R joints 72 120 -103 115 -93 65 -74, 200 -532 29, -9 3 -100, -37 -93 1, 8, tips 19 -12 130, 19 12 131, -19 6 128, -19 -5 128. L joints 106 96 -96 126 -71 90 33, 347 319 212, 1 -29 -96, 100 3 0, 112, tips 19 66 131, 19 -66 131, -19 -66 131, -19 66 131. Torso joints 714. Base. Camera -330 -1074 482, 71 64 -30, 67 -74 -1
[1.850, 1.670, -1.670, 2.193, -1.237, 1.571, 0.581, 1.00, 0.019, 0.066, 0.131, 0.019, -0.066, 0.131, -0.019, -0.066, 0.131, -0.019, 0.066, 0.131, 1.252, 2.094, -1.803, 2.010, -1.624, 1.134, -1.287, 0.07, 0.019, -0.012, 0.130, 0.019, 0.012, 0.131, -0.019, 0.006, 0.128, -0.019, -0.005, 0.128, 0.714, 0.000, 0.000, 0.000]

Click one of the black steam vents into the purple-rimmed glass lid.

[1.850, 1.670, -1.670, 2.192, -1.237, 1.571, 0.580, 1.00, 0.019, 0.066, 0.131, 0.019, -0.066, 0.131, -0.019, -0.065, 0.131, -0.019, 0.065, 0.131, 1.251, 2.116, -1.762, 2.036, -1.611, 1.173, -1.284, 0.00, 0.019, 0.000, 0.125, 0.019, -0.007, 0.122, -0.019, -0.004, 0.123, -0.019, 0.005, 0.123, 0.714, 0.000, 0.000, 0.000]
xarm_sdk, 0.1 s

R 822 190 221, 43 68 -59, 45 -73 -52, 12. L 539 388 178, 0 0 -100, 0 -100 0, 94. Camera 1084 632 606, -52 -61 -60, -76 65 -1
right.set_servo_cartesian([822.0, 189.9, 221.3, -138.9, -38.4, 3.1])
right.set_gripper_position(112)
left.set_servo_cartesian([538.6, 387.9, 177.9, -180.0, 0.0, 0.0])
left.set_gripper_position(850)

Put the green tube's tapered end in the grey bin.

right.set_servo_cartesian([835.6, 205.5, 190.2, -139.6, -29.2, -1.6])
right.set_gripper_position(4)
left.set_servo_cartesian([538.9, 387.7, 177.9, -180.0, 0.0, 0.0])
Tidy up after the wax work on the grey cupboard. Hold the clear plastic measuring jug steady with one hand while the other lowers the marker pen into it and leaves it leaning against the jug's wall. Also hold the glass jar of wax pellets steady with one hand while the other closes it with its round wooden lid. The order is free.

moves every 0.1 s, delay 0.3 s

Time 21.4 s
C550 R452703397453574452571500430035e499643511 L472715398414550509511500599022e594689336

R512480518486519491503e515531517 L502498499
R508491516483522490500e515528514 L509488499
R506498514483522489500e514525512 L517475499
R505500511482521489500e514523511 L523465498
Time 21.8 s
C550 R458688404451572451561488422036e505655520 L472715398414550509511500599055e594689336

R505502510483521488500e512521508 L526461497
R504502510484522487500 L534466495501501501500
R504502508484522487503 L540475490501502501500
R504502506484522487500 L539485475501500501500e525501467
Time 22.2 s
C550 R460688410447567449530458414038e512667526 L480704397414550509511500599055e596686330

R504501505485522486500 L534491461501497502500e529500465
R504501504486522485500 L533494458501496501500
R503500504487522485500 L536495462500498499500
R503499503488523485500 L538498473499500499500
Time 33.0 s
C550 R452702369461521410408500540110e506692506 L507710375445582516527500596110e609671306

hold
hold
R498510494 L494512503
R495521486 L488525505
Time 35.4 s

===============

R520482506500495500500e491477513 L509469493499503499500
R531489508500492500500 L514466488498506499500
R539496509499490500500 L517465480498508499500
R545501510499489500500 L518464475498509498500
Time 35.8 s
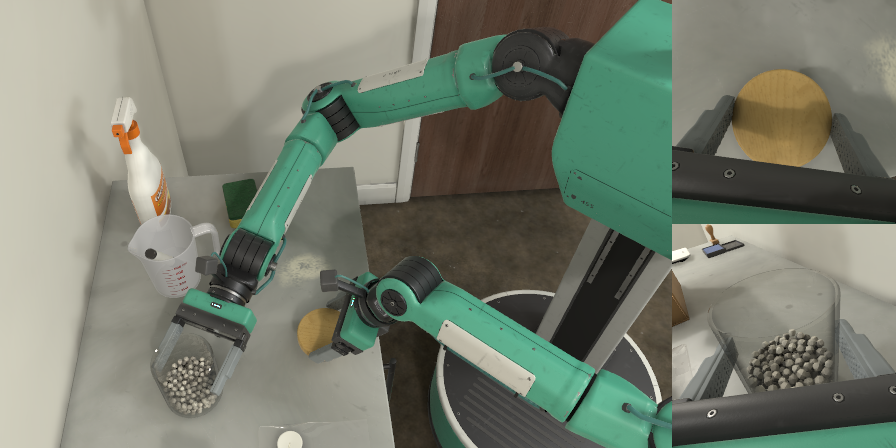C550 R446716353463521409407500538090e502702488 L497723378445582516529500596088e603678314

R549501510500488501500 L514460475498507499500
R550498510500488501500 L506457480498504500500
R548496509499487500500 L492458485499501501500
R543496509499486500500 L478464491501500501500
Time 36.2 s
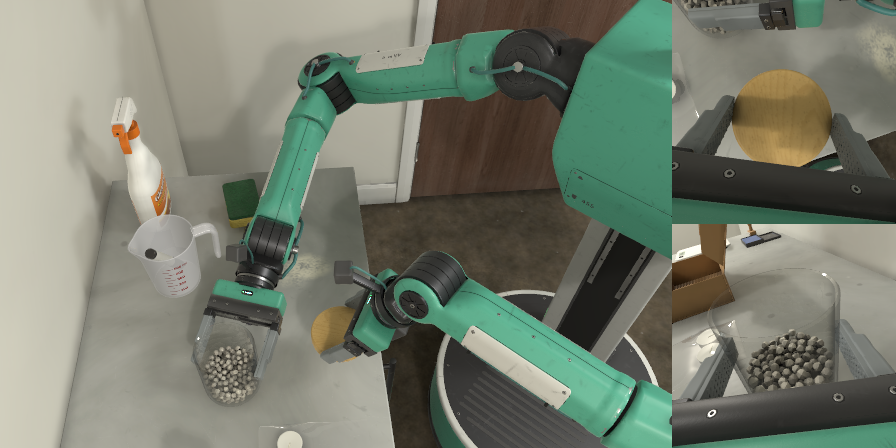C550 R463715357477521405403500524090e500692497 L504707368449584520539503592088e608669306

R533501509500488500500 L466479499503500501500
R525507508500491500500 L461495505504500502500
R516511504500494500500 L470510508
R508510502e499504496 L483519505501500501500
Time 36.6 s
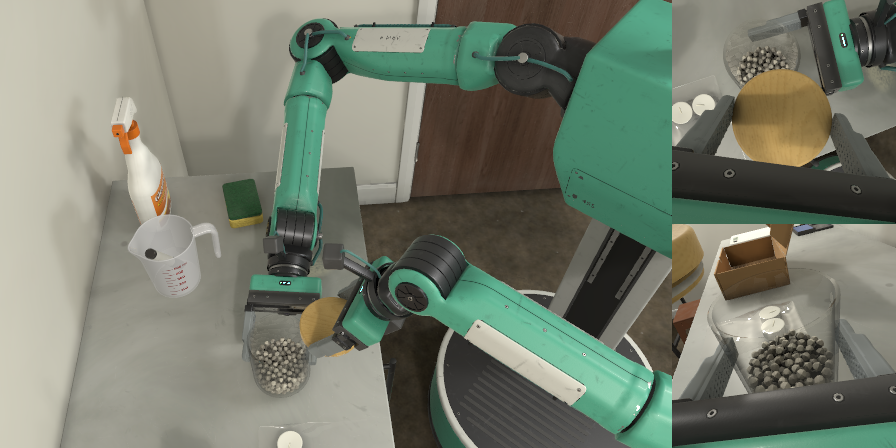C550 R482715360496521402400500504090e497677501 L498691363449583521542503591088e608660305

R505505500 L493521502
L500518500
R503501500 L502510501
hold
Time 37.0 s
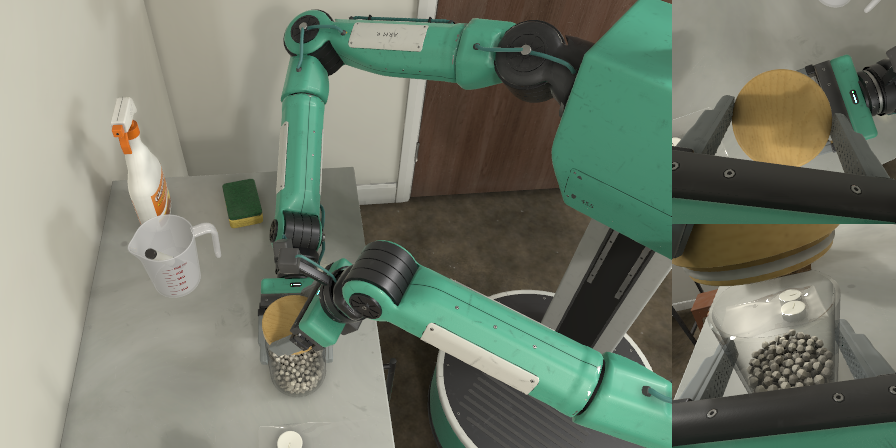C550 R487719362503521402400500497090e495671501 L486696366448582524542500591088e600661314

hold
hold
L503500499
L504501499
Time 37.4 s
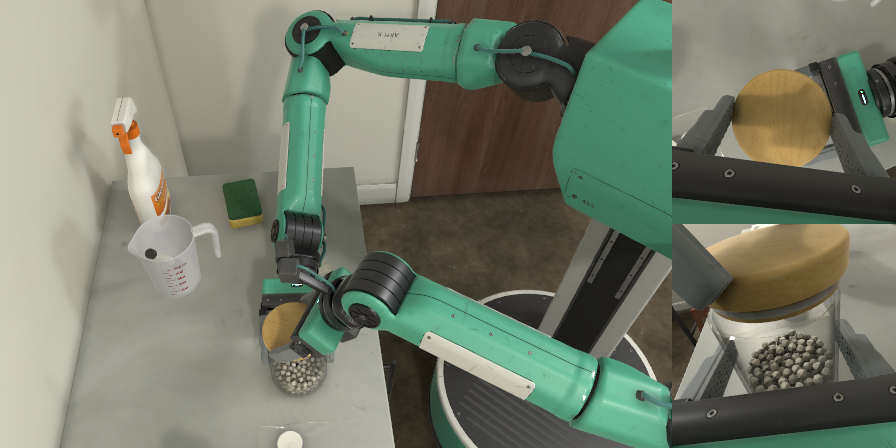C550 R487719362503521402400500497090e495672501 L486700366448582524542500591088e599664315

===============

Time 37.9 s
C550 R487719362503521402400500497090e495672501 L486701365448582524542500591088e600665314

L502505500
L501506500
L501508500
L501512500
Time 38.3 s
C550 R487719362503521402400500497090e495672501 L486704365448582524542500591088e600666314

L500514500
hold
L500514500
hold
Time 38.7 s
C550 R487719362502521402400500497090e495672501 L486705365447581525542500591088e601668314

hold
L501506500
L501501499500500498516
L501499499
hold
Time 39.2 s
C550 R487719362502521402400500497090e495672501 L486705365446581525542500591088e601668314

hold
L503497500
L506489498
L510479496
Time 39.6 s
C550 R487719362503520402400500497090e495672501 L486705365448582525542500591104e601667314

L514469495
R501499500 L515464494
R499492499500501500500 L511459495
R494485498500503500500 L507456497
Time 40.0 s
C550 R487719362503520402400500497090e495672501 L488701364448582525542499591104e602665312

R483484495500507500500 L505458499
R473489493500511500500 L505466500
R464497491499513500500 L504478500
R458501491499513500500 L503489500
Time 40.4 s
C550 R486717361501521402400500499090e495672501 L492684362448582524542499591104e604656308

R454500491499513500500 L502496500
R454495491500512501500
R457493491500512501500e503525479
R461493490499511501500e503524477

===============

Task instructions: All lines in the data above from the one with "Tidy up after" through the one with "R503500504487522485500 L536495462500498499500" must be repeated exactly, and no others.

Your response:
Tidy up after the wax work on the grey cupboard. Hold the clear plastic measuring jug steady with one hand while the other lowers the marker pen into it and leaves it leaning against the jug's wall. Also hold the glass jar of wax pellets steady with one hand while the other closes it with its round wooden lid. The order is free.

moves every 0.1 s, delay 0.3 s

Time 21.4 s
C550 R452703397453574452571500430035e499643511 L472715398414550509511500599022e594689336

R512480518486519491503e515531517 L502498499
R508491516483522490500e515528514 L509488499
R506498514483522489500e514525512 L517475499
R505500511482521489500e514523511 L523465498
Time 21.8 s
C550 R458688404451572451561488422036e505655520 L472715398414550509511500599055e594689336

R505502510483521488500e512521508 L526461497
R504502510484522487500 L534466495501501501500
R504502508484522487503 L540475490501502501500
R504502506484522487500 L539485475501500501500e525501467
Time 22.2 s
C550 R460688410447567449530458414038e512667526 L480704397414550509511500599055e596686330

R504501505485522486500 L534491461501497502500e529500465
R504501504486522485500 L533494458501496501500
R503500504487522485500 L536495462500498499500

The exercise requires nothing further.